Worth flagging: ReD is not a model of perfect driving. Human drivers cause millions of crashes each year. The baseline here is competent, safety-conscious driving — a meaningful bar, but not an especially high one in absolute terms. Waymo's stated goal is that its system should avoid the crashes a competent human would avoid, and ideally prevent more crashes than humans do. Whether ReD's mathematical representation of human decision-making actually captures the full range of how competent humans behave in complex, chaotic driving situations is a question that independent researchers will certainly want to examine closely.
The Bigger Picture: How the Industry Is Maturing
The autonomous vehicle field has wrestled with safety testing methodology since serious self-driving programmes began.

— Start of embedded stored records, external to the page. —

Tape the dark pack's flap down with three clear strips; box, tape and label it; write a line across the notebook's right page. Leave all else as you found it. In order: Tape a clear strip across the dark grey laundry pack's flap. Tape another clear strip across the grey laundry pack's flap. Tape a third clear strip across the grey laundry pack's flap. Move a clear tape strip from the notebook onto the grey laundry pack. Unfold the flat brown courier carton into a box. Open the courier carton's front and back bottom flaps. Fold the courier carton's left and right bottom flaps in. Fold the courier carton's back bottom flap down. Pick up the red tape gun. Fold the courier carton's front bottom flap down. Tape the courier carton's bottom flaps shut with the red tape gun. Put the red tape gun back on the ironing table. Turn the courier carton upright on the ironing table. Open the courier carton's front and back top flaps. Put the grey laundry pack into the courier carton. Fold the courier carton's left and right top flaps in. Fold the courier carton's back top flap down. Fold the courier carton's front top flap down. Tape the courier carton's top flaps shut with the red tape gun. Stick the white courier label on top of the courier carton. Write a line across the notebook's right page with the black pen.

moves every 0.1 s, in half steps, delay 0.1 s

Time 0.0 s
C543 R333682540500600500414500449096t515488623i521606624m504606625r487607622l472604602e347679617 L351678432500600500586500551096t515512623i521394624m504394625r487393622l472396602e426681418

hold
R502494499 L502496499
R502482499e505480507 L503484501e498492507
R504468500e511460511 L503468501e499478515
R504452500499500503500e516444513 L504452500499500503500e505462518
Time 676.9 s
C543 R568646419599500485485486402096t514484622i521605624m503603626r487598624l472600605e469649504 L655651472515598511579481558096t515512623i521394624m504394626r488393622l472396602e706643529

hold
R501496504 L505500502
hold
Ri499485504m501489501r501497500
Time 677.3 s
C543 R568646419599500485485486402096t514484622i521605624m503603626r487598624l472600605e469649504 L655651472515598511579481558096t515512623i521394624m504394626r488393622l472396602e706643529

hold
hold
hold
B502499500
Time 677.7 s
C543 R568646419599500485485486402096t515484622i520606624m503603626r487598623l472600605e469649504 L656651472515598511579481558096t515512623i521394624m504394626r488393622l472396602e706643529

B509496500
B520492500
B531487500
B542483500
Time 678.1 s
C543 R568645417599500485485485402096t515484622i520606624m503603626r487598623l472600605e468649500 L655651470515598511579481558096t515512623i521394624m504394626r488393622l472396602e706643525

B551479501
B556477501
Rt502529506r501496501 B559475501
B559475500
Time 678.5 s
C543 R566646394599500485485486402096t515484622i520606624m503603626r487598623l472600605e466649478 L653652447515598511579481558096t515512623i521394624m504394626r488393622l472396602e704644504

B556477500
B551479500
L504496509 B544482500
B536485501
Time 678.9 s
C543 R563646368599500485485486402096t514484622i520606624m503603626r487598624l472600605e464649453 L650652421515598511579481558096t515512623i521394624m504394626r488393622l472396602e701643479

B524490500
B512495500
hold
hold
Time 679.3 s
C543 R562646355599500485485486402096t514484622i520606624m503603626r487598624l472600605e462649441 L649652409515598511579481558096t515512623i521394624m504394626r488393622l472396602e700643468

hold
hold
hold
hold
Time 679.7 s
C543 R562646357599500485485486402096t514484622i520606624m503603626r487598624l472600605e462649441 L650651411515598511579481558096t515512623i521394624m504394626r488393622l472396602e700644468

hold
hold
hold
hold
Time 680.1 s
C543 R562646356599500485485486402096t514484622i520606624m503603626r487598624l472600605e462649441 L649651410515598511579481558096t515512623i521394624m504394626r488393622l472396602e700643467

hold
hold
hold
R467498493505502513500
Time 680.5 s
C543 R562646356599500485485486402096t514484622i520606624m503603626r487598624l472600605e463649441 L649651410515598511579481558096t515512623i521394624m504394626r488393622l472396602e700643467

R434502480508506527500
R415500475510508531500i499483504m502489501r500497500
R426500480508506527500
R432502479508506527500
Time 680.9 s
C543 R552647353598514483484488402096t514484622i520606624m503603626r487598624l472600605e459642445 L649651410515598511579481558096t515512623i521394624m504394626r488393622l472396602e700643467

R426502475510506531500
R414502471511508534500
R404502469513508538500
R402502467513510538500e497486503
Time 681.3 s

Early research from the RAND Corporation showed something sobering: to prove through real-world driving alone that a self-driving car is safer than humans, you would need hundreds of billions of test miles — an impossible bar. That finding pushed the entire industry toward computer simulation and carefully designed test scenarios, which is where most major programmes operate today.
We have seen similar patterns in other engineering fields as they matured. In cybersecurity, the industry moved from intuition-based approaches to formal threat models — frameworks like STRIDE became the language regulators and auditors expected to see. Autonomous vehicle safety is moving through a similar shift: from "we drove X million miles without major incidents" to "here is our formal model of the risks we face and here is how our system handles them." ReD is an early, public example of that transition for Waymo.
What Happens Next
Waymo has described ReD's concept but has not yet released the model itself for outside researchers to examine and challenge. That gap — between describing how something works and actually opening it up for independent verification — is something the safety research community will notice. Whether Waymo eventually publishes the details of ReD's parameters, invites academic review, or includes it in regulatory filings will signal how serious the company is about transparency and accountability.
The practical near-term stakes are high: the 6th-generation system's rollout into more cities and more driving conditions will inevitably encounter scenarios and edge cases that ReD's designers did not anticipate. A reference model is only as good as its ability to generalise beyond the problems its creators had already thought through.
For anyone interested in how autonomous vehicles become safe enough to trust, this is a development worth following. If ReD holds up under scrutiny, it could become more than just a tool for Waymo — it could shape how the entire industry thinks about validating that self-driving cars belong on public roads.